MassOrigins is an online social media and social networking service company.
As of June 2018, it had an estimated 2 million users.
MassOrigins for Business, the company's advertising portal, has an estimated 2,000 clients MassOrigins hosted its entire infrastructure on AWS and uses Data Pipeline as a data integration mechanism.
A lot of scheduled pipelines are created to address integration with different data repositories like DynamoDB, S3, RDS and Redshift databases.
What are the key items of the scheduled Pipeline? Select 4 options.
Click on the arrows to vote for the correct answer
A. B. C. D. E. F. G.Answer: A, B, D, G.
Option A is correct -Pipeline Components - Pipeline components represent the business logic of the pipeline and are represented by the different sections of a pipeline definition.
Pipeline components specify the data sources, activities, schedule, and preconditions of the workflow.
They can inherit properties from parent components.
https://docs.aws.amazon.com/datapipeline/latest/DeveloperGuide/dp-how-tasks-scheduled.htmlOption B is correct -When AWS Data Pipeline runs a pipeline, it compiles the pipeline components to create a set of actionable instances.
Each instance contains all the information for performing a specific task.
https://docs.aws.amazon.com/datapipeline/latest/DeveloperGuide/dp-how-tasks-scheduled.htmlOption C is incorrect - When AWS Data Pipeline runs a pipeline, it compiles the pipeline components to create a set of actionable instances.
Each instance contains all the information for performing a specific task.
https://docs.aws.amazon.com/datapipeline/latest/DeveloperGuide/dp-how-tasks-scheduled.htmlOption D is correct - To provide robust data management, AWS Data Pipeline retries a failed operation.
It continues to do so until the task reaches the maximum number of allowed retry attempts.

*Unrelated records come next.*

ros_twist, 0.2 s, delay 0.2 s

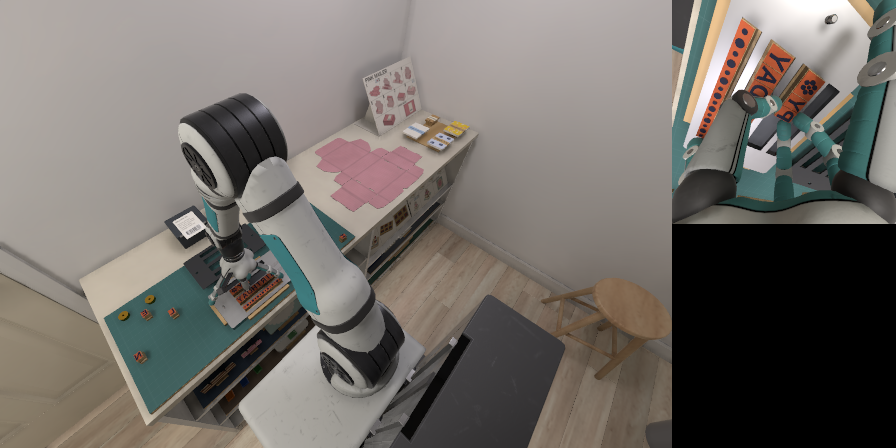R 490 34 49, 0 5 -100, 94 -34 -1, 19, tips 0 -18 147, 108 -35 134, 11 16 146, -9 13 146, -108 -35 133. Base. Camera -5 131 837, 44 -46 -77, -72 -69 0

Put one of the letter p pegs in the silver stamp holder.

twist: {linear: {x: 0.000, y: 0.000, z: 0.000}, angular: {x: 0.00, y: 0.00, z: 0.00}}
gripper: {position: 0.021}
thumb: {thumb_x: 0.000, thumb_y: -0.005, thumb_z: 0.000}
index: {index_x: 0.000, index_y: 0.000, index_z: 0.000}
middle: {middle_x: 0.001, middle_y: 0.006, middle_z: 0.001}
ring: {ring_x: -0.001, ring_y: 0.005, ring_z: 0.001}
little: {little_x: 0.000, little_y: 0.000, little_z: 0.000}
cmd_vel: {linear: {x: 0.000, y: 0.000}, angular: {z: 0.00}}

Attempt objects track the various attempts, results, and failure reasons if applicable.
https://docs.aws.amazon.com/datapipeline/latest/DeveloperGuide/dp-how-tasks-scheduled.htmlOption E is incorrect -To provide robust data management, AWS Data Pipeline retries a failed operation.
It continues to do so until the task reaches the maximum number of allowed retry attempts.

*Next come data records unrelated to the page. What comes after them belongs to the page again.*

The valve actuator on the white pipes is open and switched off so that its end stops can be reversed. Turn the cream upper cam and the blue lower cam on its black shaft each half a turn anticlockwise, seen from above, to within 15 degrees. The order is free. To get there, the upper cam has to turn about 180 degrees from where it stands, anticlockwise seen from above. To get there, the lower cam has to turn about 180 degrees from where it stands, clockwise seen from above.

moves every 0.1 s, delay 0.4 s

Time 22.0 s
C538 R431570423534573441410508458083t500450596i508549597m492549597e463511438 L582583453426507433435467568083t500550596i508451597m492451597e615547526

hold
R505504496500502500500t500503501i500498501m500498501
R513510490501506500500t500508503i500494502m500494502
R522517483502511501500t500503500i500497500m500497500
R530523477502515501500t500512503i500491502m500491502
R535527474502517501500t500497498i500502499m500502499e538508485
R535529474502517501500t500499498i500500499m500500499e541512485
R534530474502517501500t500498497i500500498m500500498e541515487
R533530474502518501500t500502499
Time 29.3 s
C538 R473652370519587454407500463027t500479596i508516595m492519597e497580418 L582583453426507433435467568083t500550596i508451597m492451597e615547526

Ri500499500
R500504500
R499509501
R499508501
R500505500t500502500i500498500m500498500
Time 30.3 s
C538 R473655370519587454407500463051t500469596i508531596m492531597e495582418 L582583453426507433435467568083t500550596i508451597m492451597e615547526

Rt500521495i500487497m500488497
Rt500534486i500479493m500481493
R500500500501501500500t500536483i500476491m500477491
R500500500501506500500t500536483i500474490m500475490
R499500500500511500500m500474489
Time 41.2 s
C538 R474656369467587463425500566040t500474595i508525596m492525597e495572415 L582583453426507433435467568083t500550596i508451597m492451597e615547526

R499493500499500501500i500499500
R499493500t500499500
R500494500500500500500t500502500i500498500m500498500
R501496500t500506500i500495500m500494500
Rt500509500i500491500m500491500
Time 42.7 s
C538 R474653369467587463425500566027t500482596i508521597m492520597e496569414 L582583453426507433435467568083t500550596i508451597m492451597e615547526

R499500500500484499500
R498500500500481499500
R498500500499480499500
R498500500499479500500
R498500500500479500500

Attempt objects track the various attempts, results, and failure reasons if applicable.
https://docs.aws.amazon.com/datapipeline/latest/DeveloperGuide/dp-how-tasks-scheduled.htmlOption F is incorrect -AWS Data Pipeline hands the instances out to task runners to process.
https://docs.aws.amazon.com/datapipeline/latest/DeveloperGuide/dp-how-tasks-scheduled.htmlOption G is correct - AWS Data Pipeline hands the instances out to task runners to process.
https://docs.aws.amazon.com/datapipeline/latest/DeveloperGuide/dp-how-tasks-scheduled.htmlAWS Data Pipeline is a cloud-based service offered by Amazon Web Services (AWS) to enable users to reliably and efficiently process and transfer data between different AWS services and on-premises data sources. Scheduled pipelines are a key component of AWS Data Pipeline and are used to automate the execution of data integration tasks.
The following are the key items of a scheduled pipeline:
A. Pipeline components represent the business logic of the pipeline and are represented by the different sections of a pipeline definition. These components define the tasks and resources required for the pipeline to execute. They include input and output data sources, data processing activities, and data destinations.
B. When AWS Data Pipeline runs a pipeline, it compiles the pipeline components to create a set of actionable instances. These instances are the actual tasks that perform the work of the pipeline. They are created dynamically by the pipeline service and are managed by the service throughout their lifetime.
C. When AWS Data Pipeline runs a pipeline, it compiles the pipeline components to create a set of task runners. Task runners are the virtual machines or instances that run the tasks defined in the pipeline. AWS Data Pipeline manages the distribution of tasks to these runners.
D. AWS Data Pipeline retries a failed operation. It continues to do so until the task reaches the maximum number of allowed retry attempts. This feature ensures that data processing tasks are performed reliably and efficiently, even in the face of transient errors.
E. AWS Data Pipeline does not retry a failed operation. This statement is false. As mentioned in point D, AWS Data Pipeline retries failed operations up to a specified maximum number of times.
F. AWS Data Pipeline hands the task runners out to instances to process. This statement is false. Task runners are the instances that run the tasks defined in the pipeline. AWS Data Pipeline manages the distribution of tasks to these runners.
G. AWS Data Pipeline hands the instances out to task runners to process. This statement is false. Task runners are the instances that run the tasks defined in the pipeline. AWS Data Pipeline manages the distribution of tasks to these runners.
In summary, the key items of a scheduled pipeline in AWS Data Pipeline include pipeline components, actionable instances, task runners, and the ability to retry failed operations.